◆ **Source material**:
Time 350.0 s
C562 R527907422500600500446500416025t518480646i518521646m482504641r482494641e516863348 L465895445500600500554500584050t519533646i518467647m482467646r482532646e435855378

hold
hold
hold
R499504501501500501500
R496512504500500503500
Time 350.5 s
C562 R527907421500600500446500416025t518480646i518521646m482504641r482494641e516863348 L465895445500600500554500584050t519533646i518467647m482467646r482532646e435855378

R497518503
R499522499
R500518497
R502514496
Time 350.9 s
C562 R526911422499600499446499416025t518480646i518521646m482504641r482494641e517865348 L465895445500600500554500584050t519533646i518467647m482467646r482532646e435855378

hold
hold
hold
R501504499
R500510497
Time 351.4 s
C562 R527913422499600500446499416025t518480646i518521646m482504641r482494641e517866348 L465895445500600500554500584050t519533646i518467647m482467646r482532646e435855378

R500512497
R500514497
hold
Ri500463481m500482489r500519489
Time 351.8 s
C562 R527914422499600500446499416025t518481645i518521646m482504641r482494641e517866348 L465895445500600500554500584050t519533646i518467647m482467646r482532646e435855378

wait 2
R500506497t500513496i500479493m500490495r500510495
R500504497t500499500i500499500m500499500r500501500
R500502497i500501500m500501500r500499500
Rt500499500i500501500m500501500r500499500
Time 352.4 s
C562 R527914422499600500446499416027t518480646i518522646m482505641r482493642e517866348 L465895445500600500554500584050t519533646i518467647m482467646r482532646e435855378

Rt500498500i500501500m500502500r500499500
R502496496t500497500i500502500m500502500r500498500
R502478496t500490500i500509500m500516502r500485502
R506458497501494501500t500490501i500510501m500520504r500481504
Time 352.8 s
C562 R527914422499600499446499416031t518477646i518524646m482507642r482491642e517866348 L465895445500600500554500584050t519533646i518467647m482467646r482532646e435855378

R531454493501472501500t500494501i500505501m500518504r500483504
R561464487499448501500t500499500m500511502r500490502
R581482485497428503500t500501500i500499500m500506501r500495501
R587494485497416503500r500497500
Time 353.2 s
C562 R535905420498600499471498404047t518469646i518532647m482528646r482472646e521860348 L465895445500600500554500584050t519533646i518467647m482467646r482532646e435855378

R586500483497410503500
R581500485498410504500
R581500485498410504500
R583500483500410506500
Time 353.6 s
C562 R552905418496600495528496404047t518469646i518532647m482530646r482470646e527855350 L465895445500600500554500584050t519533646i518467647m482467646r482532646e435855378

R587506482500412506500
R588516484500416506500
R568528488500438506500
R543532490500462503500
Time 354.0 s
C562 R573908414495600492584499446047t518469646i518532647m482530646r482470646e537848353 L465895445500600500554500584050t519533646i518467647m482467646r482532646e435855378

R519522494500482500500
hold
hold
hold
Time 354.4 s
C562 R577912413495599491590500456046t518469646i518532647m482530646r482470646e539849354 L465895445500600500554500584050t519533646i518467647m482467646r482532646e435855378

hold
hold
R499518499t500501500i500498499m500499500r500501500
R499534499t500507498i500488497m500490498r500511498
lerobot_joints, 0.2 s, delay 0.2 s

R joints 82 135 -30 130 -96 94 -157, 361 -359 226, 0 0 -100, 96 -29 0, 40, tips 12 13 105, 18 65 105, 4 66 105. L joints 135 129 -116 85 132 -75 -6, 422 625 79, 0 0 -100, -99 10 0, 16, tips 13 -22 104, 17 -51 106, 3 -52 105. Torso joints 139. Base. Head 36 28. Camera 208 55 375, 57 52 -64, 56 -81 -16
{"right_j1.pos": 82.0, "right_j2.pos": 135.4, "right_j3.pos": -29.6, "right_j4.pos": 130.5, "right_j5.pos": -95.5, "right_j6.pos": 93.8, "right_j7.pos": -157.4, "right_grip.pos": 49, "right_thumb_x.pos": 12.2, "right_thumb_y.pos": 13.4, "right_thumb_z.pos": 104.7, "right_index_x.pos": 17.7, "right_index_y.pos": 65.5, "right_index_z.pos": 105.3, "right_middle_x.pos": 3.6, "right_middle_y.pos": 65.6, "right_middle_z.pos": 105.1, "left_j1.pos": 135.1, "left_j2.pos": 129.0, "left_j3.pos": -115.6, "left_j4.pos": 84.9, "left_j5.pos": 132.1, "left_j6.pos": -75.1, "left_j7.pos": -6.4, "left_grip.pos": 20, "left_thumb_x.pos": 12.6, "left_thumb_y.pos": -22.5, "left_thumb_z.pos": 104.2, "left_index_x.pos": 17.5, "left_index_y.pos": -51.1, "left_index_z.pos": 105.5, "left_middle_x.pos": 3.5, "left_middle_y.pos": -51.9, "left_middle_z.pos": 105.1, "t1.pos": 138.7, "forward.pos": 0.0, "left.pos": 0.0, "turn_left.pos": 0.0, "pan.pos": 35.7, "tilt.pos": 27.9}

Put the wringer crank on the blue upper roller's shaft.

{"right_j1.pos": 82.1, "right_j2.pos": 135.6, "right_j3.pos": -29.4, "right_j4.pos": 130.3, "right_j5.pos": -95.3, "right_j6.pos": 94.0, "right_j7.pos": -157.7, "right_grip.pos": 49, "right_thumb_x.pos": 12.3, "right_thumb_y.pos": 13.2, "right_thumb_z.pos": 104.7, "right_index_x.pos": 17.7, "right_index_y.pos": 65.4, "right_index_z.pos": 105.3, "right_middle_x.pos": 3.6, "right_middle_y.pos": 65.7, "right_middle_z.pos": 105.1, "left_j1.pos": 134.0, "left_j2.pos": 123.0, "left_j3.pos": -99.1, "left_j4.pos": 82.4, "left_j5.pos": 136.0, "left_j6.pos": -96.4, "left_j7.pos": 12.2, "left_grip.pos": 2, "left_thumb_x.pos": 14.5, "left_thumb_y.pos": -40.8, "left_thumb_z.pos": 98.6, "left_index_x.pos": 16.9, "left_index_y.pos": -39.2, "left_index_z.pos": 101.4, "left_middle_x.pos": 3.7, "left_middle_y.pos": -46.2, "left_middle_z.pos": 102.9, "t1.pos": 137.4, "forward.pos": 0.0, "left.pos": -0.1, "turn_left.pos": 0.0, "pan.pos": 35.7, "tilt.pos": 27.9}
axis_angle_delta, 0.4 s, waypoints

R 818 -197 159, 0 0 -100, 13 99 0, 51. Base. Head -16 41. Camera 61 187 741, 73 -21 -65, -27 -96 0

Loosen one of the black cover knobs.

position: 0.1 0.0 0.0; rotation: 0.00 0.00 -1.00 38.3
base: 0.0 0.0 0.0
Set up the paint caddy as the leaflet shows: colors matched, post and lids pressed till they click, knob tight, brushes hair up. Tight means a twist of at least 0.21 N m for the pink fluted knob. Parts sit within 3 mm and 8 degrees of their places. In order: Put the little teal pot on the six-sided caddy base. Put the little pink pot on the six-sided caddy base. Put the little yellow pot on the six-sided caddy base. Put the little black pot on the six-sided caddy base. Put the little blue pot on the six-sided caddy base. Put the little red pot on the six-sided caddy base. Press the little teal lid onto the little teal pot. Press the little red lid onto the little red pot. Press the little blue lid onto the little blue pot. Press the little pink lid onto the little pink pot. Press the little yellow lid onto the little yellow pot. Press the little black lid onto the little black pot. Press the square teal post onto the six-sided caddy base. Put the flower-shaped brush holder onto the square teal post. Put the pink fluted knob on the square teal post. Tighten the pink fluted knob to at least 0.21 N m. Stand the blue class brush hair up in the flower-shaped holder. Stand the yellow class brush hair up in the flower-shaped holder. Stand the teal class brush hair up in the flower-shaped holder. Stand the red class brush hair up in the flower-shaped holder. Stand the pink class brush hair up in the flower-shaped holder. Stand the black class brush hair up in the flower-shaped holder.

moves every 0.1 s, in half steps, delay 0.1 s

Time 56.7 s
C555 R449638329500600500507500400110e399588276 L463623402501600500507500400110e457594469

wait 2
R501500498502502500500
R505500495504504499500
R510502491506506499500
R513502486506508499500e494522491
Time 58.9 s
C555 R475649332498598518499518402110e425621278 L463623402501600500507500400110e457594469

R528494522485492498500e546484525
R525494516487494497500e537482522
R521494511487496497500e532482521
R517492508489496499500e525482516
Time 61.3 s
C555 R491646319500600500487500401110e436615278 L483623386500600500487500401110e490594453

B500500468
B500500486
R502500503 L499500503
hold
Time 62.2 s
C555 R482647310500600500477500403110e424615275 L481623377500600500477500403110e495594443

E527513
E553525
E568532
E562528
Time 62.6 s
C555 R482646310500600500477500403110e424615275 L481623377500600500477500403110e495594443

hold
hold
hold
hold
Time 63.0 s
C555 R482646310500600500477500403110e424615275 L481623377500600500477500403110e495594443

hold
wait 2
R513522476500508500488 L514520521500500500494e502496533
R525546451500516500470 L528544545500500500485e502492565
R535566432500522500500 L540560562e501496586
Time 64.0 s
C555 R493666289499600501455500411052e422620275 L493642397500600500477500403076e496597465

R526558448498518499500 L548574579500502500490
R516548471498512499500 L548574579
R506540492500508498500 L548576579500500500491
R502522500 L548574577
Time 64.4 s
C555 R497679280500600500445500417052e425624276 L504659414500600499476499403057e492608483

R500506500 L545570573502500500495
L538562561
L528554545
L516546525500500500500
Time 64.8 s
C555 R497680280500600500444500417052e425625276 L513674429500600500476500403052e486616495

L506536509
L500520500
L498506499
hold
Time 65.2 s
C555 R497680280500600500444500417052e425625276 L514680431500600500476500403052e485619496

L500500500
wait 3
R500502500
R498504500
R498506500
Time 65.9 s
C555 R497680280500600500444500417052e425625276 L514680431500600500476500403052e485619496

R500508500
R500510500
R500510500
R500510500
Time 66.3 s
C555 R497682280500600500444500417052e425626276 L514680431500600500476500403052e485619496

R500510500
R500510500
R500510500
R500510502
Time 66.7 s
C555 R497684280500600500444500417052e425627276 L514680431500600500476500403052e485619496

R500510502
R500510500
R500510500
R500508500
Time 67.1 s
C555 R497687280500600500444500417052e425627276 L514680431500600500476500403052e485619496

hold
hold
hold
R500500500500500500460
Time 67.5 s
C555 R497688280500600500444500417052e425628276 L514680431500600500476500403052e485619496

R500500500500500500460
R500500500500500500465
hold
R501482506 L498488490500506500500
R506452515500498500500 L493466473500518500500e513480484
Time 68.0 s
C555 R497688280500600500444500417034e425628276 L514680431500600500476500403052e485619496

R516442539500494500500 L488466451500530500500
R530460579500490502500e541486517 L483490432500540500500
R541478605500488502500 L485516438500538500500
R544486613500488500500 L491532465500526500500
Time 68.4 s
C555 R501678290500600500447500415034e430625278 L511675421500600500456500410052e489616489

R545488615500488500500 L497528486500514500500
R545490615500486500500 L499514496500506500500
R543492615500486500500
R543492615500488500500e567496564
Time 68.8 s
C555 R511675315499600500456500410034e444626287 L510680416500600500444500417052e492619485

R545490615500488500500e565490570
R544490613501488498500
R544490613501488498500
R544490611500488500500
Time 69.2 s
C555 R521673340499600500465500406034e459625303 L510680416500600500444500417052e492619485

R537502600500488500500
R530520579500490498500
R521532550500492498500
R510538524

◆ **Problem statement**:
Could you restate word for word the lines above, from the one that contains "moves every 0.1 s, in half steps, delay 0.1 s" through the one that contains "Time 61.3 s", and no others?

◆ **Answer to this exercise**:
moves every 0.1 s, in half steps, delay 0.1 s

Time 56.7 s
C555 R449638329500600500507500400110e399588276 L463623402501600500507500400110e457594469

wait 2
R501500498502502500500
R505500495504504499500
R510502491506506499500
R513502486506508499500e494522491
Time 58.9 s
C555 R475649332498598518499518402110e425621278 L463623402501600500507500400110e457594469

R528494522485492498500e546484525
R525494516487494497500e537482522
R521494511487496497500e532482521
R517492508489496499500e525482516
Time 61.3 s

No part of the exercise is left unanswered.